You bet your bottom dollar they wouldn't.

And there is no-one who has ever proven that Iran even has any plans to build a nuclear weapon. Indeed the IAEA continue to monitor Iranian nuclear facilities and, on May 26th this year, they issued their latest report. (PDF)

It states:
The results of the environmental samples taken at FEP and PFEP indicate that the plants have been operated as declared. The samples showed low enriched uranium (with up to 4.0% U-235), natural uranium and depleted uranium (down to 0.4% U-235) particles. Iran declared enrichment levels in FEP of up to 4.7% U-235. Since March 2007, fourteen unannounced inspections have been connducted.
So, the IAEA have conducted fourteen unannounced inspections and have found that the Iranians are operating their plants exactly as they have said they are doing. The uranium they are enriching is about 4.7% U-235, which is significantly below the 90% needed to make a weapon.

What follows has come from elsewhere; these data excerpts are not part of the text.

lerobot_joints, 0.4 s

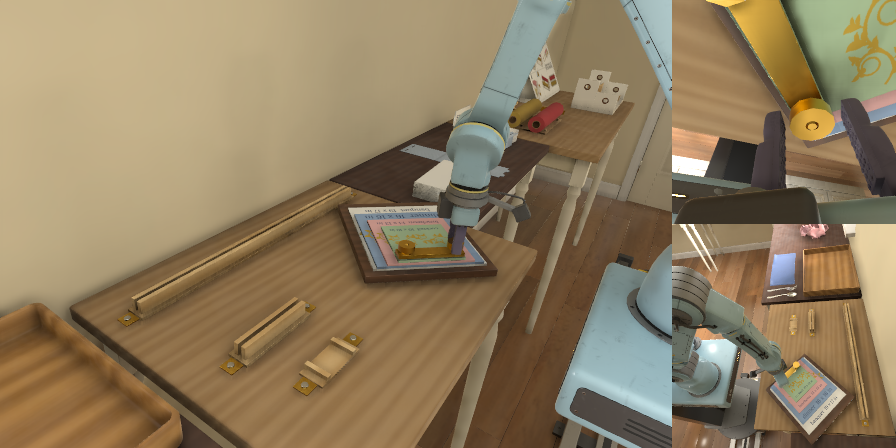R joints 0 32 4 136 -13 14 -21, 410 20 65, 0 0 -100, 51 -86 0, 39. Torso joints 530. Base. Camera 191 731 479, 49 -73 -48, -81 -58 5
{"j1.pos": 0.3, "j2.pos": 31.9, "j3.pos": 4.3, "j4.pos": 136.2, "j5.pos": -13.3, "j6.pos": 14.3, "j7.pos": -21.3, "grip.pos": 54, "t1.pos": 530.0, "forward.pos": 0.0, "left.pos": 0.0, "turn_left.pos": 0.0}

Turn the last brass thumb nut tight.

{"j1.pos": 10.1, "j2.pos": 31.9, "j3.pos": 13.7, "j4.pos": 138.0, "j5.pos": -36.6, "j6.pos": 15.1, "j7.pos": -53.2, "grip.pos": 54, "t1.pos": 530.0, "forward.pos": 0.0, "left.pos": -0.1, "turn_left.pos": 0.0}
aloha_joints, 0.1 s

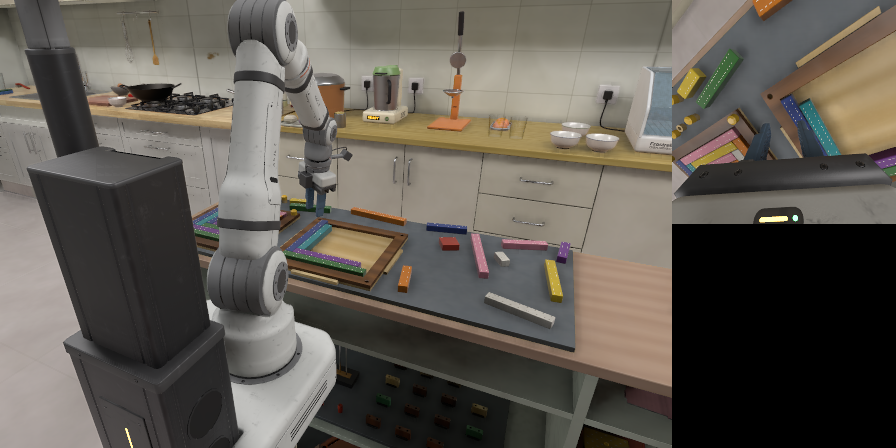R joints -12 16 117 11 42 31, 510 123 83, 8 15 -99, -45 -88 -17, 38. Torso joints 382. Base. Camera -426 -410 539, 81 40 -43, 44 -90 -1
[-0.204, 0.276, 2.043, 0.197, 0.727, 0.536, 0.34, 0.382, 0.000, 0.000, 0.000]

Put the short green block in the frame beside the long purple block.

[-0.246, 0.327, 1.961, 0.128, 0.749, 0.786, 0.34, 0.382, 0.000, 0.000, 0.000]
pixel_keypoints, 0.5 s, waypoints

ElBaradei, the IAEA Director General, has gone as far as to say that he would resign if Israel attacks Iran as such an attack would turn the Middle East "into a fireball".

"I don't believe that what I see in Iran today is a current, grave and urgent danger. If a military strike is carried out against Iran at this time ... it would make me unable to continue my work," said the IAEA chief.

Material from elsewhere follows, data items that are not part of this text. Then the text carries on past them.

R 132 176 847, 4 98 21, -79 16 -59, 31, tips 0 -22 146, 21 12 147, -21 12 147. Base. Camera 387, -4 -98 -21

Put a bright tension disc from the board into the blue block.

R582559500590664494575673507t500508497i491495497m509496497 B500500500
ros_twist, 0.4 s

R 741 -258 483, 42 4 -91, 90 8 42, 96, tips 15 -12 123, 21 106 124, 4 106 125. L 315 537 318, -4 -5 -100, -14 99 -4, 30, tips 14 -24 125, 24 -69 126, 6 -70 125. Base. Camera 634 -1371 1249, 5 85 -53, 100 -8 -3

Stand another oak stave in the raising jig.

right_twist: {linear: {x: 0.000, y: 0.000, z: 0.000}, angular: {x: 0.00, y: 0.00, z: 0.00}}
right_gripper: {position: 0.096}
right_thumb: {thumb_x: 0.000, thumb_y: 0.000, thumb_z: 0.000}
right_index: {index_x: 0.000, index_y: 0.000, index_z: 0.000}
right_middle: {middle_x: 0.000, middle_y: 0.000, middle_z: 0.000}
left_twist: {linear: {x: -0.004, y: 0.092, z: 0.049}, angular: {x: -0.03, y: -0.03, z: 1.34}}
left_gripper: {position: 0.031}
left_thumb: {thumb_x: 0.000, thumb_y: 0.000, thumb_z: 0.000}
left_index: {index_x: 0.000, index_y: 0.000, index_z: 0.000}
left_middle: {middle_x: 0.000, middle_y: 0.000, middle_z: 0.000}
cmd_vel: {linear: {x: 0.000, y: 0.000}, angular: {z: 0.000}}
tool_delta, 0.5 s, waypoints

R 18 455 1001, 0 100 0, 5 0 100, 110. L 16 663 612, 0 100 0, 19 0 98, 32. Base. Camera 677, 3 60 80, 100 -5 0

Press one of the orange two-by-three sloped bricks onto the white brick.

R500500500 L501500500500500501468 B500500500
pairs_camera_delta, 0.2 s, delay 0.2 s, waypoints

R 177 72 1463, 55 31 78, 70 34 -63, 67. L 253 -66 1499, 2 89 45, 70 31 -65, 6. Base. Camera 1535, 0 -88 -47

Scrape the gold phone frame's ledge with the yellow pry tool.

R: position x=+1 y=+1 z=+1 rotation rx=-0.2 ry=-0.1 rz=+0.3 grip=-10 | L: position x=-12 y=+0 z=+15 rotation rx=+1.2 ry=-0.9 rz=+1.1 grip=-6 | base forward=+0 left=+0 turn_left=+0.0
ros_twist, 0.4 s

ElBaradei, repeatedly stressing that a military strike would be the worst result for the region, added that an attack would give Iran more motivation to obtain nuclear power, Reuters reported.

In Israel the case for war is being loudly made by such intellectual pygmies as John Bolton, who is telling any Israeli TV station that will listen that Israel should attack Iran.

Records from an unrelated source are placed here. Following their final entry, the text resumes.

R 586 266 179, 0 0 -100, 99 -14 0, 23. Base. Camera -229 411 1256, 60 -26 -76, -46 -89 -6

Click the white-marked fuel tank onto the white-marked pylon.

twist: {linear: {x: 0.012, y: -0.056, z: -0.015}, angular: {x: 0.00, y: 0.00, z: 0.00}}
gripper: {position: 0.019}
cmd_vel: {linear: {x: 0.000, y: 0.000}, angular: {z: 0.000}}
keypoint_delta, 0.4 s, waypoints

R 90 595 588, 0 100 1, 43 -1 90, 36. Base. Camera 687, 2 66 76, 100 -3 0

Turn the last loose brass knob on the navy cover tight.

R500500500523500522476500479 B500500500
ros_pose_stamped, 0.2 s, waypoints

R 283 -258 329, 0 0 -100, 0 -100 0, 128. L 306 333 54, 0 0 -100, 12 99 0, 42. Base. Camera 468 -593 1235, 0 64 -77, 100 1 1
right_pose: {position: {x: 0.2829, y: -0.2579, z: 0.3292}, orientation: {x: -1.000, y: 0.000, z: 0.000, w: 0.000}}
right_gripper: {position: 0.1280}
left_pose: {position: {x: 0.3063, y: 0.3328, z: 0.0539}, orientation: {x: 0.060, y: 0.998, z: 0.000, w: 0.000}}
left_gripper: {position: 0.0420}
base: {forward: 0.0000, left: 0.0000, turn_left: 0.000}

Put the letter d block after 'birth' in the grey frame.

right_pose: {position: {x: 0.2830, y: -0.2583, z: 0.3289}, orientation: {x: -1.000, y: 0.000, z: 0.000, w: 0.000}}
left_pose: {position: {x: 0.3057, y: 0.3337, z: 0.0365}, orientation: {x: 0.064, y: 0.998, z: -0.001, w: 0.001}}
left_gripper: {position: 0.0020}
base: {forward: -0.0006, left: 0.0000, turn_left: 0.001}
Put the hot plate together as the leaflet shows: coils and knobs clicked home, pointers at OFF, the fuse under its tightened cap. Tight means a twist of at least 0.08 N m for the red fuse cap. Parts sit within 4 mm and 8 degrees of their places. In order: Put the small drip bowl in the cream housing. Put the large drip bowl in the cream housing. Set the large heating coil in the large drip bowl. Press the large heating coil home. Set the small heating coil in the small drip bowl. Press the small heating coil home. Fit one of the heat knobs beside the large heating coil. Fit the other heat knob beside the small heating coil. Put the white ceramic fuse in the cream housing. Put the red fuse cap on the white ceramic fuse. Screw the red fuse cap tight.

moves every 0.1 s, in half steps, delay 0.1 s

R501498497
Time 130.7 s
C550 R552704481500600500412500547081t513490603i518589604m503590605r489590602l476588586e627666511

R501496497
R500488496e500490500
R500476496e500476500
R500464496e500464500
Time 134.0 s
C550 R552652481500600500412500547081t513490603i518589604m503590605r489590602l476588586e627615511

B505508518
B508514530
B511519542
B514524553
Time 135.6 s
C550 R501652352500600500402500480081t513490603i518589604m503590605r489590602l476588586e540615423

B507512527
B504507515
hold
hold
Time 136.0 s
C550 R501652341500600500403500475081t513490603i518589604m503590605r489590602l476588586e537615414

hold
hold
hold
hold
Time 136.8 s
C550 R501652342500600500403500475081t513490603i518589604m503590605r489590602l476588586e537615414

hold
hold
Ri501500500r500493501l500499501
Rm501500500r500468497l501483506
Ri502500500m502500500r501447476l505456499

The end of an immoral regime, steeped in illegality, like the Bush one is always bound to be it's most dangerous phase. There are people like Bolton who realise that their extremism is likely to have alienated the general public and who are anxious to do what they can to push their extremist agenda before they are booted out of office.

It has even been stated by Kristol that Bush is considering attacking Iran if Obama wins the election in November. The neo-cons accept that their brand of "attack first and never negotiate" politics is not going to be policy if a Democrat wins the White House and the danger here is that they are going to goad Olmert into taking action before a Democratic victory in November.

There are noises that the military in the US are pushing back strongly against Bush and Cheney's wish to see an attack on Iran:
However, there are also those in strong positions, such as Defence Secretary Robert Gates and some senior military chiefs, who are thought to be privately opposed to such a move. 'If it were up to Bush and Cheney they would want to see this thing done,' said Larry Johnson, a former top CIA analyst. 'But they are now up against a lot of fundamental military realities that make it hard. The military has been pushing back against this.'
All of which increases the possibility that Bush might just give Olmert the nod to do what he wants to do. And they are considering it now for the simple reason that they know Obama would not approve and that their window of opportunity is closing.

Only with a radical neo-con regime in the White House would such an insane proposal even be considered and, as it comes to the end of it's diabolical time in office, it is actually more dangerous rather than less. Time is running out and they know it.